There will be two phases to this trial.
Phase I:
In the first phase we will determine the optimal duration of CPAP that is effective as a controller therapy in asthma. Up to 9 participants will complete this this phase.
Phase II:
The 2nd phase will be a randomized double-blinded controlled trial of Sham CPAP versus CPAP 10 (using the duration of CPAP determined in phase I) as a controller therapy for asthma, and also to determine the effect o airway reactivity in healthy people with a BMI 30 kg/m2 and above. Twenty people with asthma and twenty controls will complete this phase.

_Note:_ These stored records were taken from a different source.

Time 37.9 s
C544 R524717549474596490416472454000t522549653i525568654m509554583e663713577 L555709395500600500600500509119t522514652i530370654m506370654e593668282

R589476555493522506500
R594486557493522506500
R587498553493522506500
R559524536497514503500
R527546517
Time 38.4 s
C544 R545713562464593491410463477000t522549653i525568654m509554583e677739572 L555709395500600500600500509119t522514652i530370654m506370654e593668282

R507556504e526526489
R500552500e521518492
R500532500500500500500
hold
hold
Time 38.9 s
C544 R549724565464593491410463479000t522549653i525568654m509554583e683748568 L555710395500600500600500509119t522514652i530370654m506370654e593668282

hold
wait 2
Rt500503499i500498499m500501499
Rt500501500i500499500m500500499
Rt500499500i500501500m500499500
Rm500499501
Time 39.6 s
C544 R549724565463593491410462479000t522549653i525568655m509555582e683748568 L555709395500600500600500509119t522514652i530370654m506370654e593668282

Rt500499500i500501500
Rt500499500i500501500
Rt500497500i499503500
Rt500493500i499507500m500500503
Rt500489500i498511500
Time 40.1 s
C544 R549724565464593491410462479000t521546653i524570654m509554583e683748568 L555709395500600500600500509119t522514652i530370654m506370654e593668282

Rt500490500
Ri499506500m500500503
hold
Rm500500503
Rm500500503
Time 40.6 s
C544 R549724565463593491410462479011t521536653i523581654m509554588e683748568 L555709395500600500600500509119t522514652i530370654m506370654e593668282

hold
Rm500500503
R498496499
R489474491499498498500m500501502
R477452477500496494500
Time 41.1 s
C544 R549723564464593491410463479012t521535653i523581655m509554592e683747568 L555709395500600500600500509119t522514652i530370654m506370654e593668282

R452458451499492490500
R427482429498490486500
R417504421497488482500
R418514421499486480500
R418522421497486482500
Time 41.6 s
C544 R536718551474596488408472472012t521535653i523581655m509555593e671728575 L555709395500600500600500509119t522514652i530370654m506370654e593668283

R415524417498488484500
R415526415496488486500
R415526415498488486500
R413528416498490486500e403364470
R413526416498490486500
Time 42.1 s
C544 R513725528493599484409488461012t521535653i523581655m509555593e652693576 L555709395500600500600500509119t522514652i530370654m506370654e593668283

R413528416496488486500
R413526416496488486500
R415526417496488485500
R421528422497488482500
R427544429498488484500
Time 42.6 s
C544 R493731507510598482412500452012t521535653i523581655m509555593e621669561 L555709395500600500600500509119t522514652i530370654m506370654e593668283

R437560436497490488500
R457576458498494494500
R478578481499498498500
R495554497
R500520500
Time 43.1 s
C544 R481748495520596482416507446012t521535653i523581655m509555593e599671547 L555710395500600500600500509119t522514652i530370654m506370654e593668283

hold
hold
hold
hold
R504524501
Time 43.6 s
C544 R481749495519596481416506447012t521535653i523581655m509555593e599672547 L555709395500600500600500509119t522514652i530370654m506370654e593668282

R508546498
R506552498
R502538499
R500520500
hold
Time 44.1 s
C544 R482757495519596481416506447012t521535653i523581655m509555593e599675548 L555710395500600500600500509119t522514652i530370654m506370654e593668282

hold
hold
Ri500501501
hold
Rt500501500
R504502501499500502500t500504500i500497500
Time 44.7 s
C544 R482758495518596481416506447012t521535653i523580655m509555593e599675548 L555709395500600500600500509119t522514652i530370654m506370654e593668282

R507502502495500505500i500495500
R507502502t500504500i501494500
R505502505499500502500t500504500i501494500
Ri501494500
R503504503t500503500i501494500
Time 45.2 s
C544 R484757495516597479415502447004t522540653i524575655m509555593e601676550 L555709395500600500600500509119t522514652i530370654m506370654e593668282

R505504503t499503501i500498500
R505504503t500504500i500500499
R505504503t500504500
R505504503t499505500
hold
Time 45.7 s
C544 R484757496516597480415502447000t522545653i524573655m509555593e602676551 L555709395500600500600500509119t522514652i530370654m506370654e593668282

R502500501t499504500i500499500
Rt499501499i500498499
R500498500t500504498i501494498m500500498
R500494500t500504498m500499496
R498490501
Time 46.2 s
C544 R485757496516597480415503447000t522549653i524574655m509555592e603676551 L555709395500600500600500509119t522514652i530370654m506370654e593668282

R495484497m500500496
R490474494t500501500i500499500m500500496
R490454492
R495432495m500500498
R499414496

Condition or disease | Intervention/treatment | Phase |
---|---|---|
Asthma | Device: CPAP | Phase 1 Phase 2 |
The effect of 10 versus 0 cmH2O CPAP on airways responsiveness to inhaled methacholine will be studied using an adaptive "3+3" phase I/II study design.
Dose Titration Phase (phase I):
The efficacy of 8 hours of CPAP on airway responsiveness will be tested in three subjects.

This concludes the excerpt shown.